PBO Performance (yet again)

Hi,
i am working on an out-of-core volume renderer using a texture atlas. The atlas is quite large so double buffering to get asynchronuous atlas updates are out of the question. My try is to use a smaller PBO which receives the data that is to be updated in the atlas. I can write asynchronuously to the PBO while using the atlas to render the volume. Now my guess was to get moderate throughput into the PBO and higher throughput from the PBO to the atlas, due to the given high on device bandwidth.

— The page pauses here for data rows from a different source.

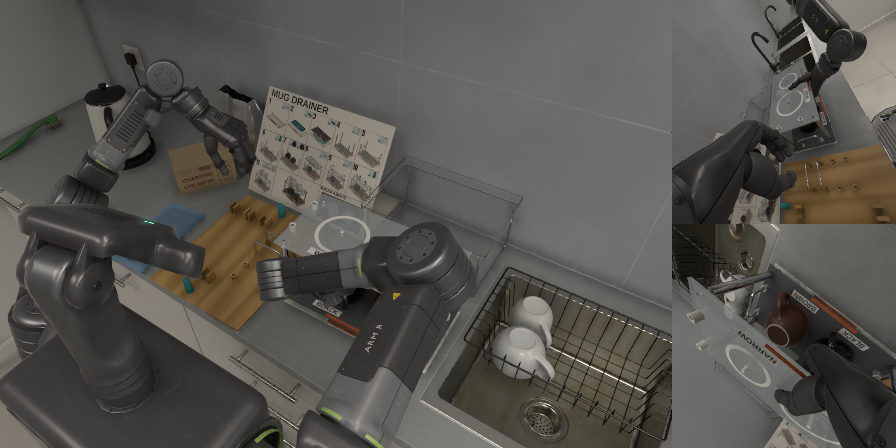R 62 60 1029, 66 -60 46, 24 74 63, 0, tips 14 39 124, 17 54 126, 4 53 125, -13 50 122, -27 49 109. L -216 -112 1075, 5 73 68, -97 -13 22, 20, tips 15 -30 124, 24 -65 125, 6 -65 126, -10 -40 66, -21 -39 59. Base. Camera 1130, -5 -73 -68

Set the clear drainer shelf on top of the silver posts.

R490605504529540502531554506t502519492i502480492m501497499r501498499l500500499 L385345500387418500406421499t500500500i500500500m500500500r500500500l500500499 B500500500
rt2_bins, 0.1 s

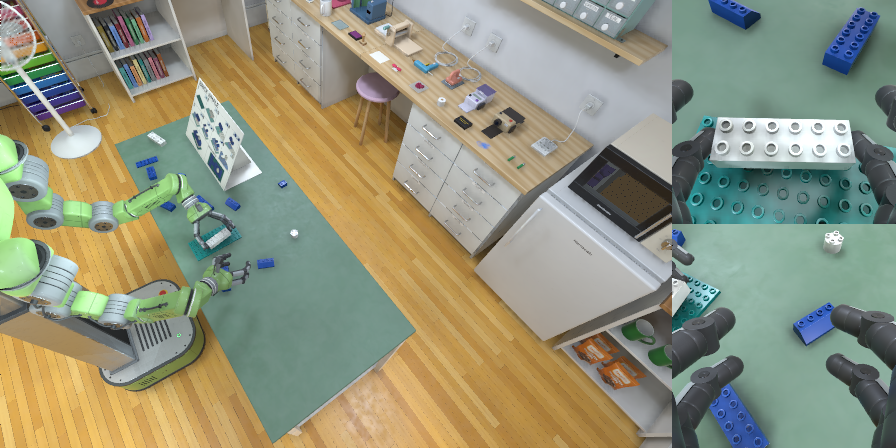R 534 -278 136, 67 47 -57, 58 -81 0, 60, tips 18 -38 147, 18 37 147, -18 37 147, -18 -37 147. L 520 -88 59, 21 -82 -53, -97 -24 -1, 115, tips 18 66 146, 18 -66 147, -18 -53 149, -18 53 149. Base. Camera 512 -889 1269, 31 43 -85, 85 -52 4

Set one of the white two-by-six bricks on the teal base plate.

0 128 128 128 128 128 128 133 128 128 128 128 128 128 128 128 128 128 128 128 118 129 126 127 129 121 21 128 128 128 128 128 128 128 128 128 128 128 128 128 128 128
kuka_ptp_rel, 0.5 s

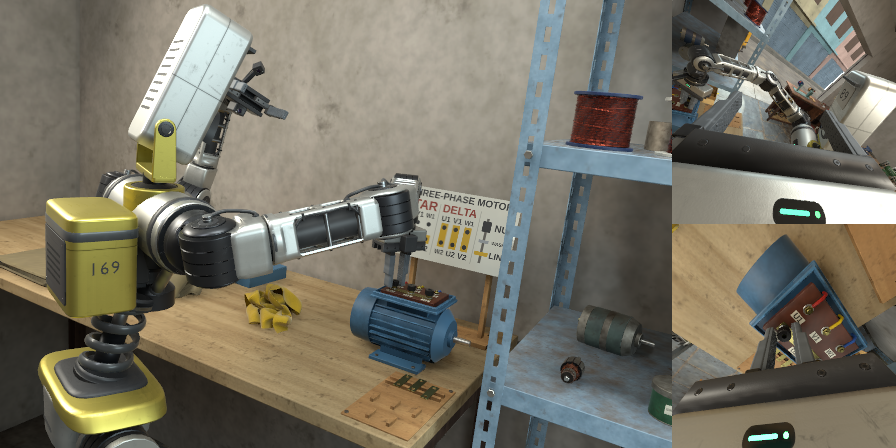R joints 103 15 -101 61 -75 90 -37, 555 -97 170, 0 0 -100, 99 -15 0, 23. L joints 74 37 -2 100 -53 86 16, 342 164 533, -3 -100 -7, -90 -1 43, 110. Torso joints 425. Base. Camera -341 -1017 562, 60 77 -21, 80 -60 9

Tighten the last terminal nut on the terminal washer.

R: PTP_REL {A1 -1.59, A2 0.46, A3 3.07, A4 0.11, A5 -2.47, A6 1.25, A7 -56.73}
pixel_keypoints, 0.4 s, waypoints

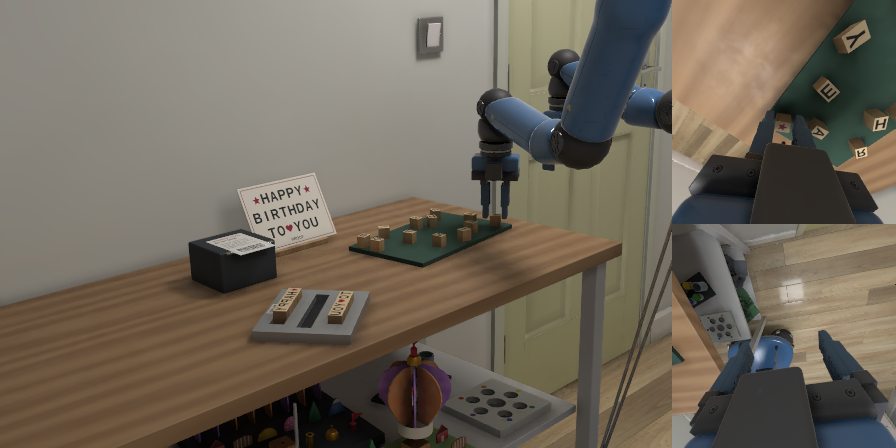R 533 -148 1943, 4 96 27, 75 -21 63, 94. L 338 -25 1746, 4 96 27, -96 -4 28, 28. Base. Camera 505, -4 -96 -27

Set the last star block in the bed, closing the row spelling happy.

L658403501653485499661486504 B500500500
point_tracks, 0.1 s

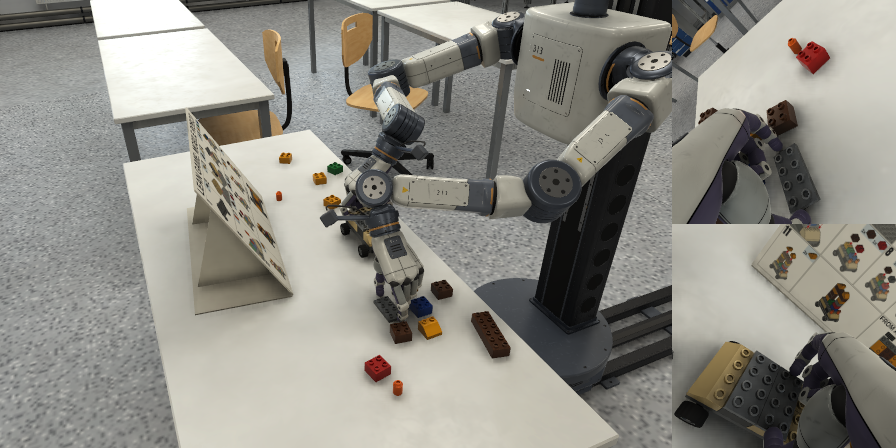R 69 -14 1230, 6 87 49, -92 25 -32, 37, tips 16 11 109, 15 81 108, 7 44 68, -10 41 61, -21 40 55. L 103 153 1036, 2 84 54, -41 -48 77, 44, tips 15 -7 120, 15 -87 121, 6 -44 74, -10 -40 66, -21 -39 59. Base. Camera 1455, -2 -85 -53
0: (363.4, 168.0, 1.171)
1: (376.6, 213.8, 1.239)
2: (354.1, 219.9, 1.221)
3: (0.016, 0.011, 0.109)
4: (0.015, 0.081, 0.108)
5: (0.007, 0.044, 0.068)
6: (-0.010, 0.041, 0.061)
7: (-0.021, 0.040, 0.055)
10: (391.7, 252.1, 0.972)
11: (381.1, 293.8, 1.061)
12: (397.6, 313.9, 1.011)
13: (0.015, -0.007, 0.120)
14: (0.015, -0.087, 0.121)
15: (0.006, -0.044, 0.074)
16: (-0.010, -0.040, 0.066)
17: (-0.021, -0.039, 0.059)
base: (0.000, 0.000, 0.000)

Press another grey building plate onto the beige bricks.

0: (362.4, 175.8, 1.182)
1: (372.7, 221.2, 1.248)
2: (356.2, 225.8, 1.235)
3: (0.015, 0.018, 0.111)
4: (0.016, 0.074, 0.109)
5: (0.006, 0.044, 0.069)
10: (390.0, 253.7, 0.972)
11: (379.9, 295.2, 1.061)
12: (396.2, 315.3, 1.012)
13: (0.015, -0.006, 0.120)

The PBO got a DYNAMIC_DRAW usage flag. I measured the throughput to the PBO to be around 2GiB/s which is really great. But using glTexSubImage3D from the PBO to the atlas only gives me around 1GiB/s which i think is quite low. I tried to find out the maximum performance i can expect from a PBO using the glTexSubImage3D. So i used different usage flags to indicate only static usage of the PBO (as well as stream usage from GPU to GPU memory) while not touching the PBO data. This means no glMapBuffer or glBufferData calls, just the initialization using NULL and the usage with glSubTexImage3D. But i was not able to get better performance than around 1GiB/s from the PBO into the 3D texture.

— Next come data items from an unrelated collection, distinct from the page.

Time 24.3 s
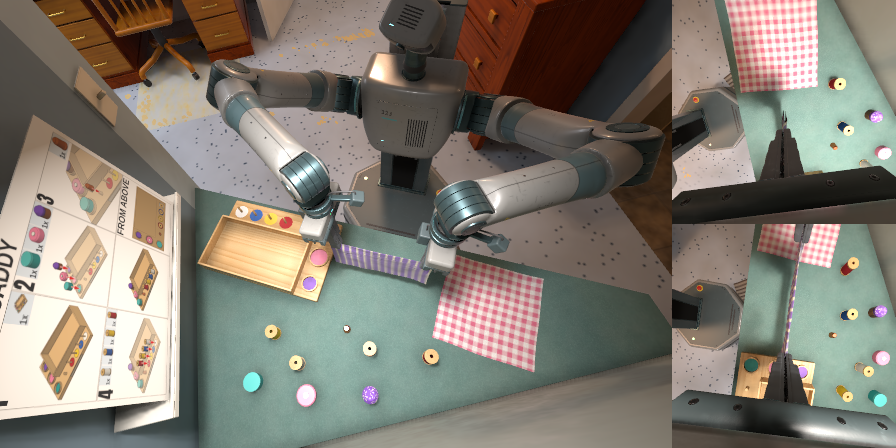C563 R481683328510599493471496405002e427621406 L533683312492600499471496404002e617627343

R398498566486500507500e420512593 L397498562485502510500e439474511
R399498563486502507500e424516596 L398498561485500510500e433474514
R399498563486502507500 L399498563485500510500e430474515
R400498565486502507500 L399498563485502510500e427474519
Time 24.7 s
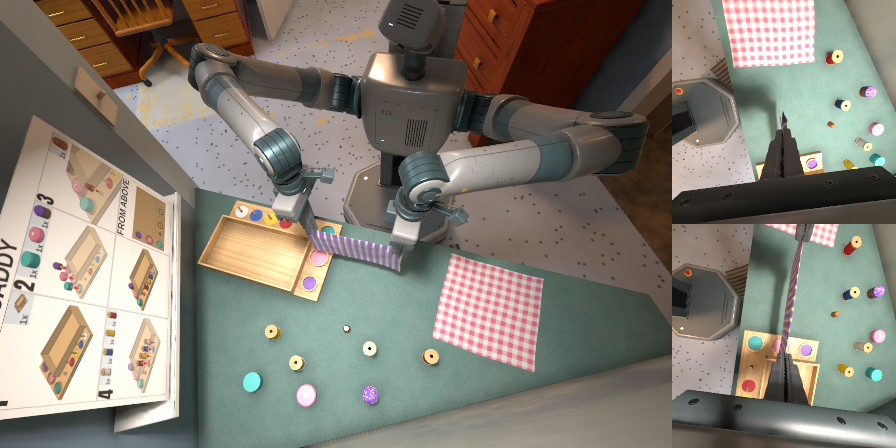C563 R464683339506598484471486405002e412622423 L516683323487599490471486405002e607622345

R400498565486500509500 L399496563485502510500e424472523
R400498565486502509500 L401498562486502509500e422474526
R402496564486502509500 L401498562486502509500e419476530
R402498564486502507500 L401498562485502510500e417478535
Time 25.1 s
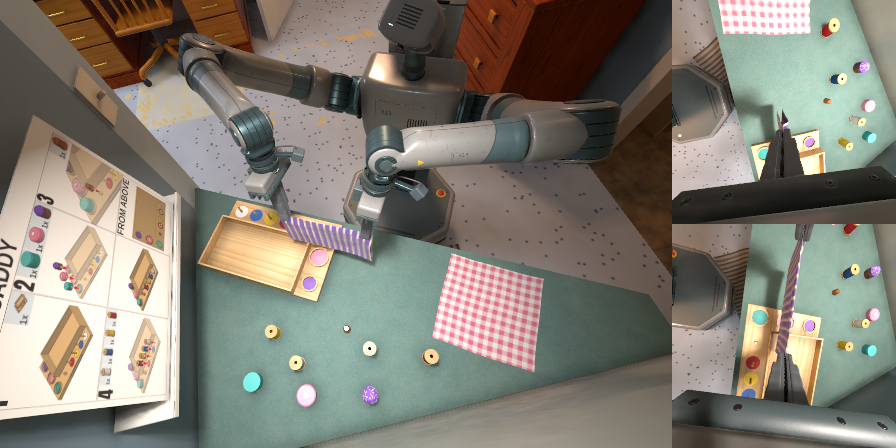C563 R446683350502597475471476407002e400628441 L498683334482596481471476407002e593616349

I am running Windows XP x64 using a GTX 280 with ForceWare 180.43. Are there things i can do to improve the unpack performance from the PBO? The voxel format is simple unsigned char GL_LUMINANCE.

Regards
-chris

How do you measure the performance of glTexSubImage3D ?
Try GL_R8 instead of LUMINANCE. (GL_ARB_texture_rg)
Are you sure the texture is not in use for rendering in the pipeline?

Use big textures. There is always some work in the driver no matter how big the texture is. Use something like 1024x1024 with luminance8 packing.

Test 512x512 2D texture with ABGR pixel format and compare results.